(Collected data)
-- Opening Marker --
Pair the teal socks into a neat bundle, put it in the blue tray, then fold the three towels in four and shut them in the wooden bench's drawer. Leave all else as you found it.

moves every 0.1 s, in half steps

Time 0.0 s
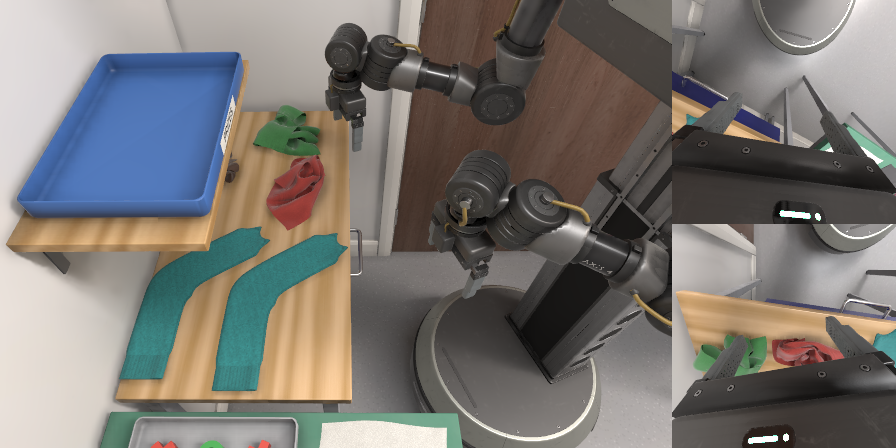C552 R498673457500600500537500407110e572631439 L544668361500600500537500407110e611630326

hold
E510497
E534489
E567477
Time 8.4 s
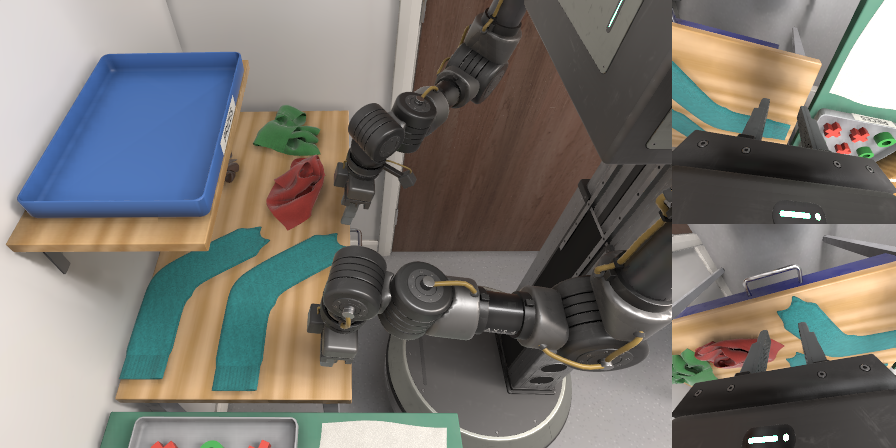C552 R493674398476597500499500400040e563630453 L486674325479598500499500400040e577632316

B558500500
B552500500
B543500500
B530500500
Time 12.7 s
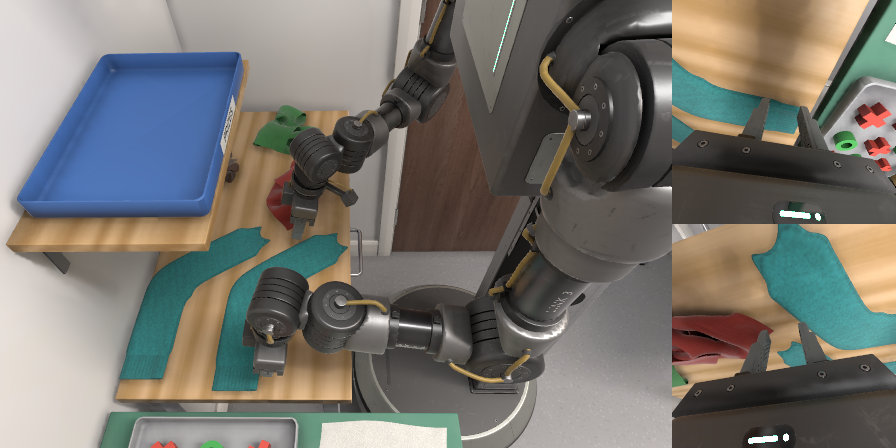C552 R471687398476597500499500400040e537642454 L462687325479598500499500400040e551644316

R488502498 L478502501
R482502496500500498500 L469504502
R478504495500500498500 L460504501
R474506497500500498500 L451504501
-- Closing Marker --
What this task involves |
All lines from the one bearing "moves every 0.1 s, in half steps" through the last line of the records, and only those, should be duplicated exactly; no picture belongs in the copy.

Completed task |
moves every 0.1 s, in half steps

Time 0.0 s
C552 R498673457500600500537500407110e572631439 L544668361500600500537500407110e611630326

hold
E510497
E534489
E567477
Time 8.4 s
C552 R493674398476597500499500400040e563630453 L486674325479598500499500400040e577632316

B558500500
B552500500
B543500500
B530500500
Time 12.7 s
C552 R471687398476597500499500400040e537642454 L462687325479598500499500400040e551644316

R488502498 L478502501
R482502496500500498500 L469504502
R478504495500500498500 L460504501
R474506497500500498500 L451504501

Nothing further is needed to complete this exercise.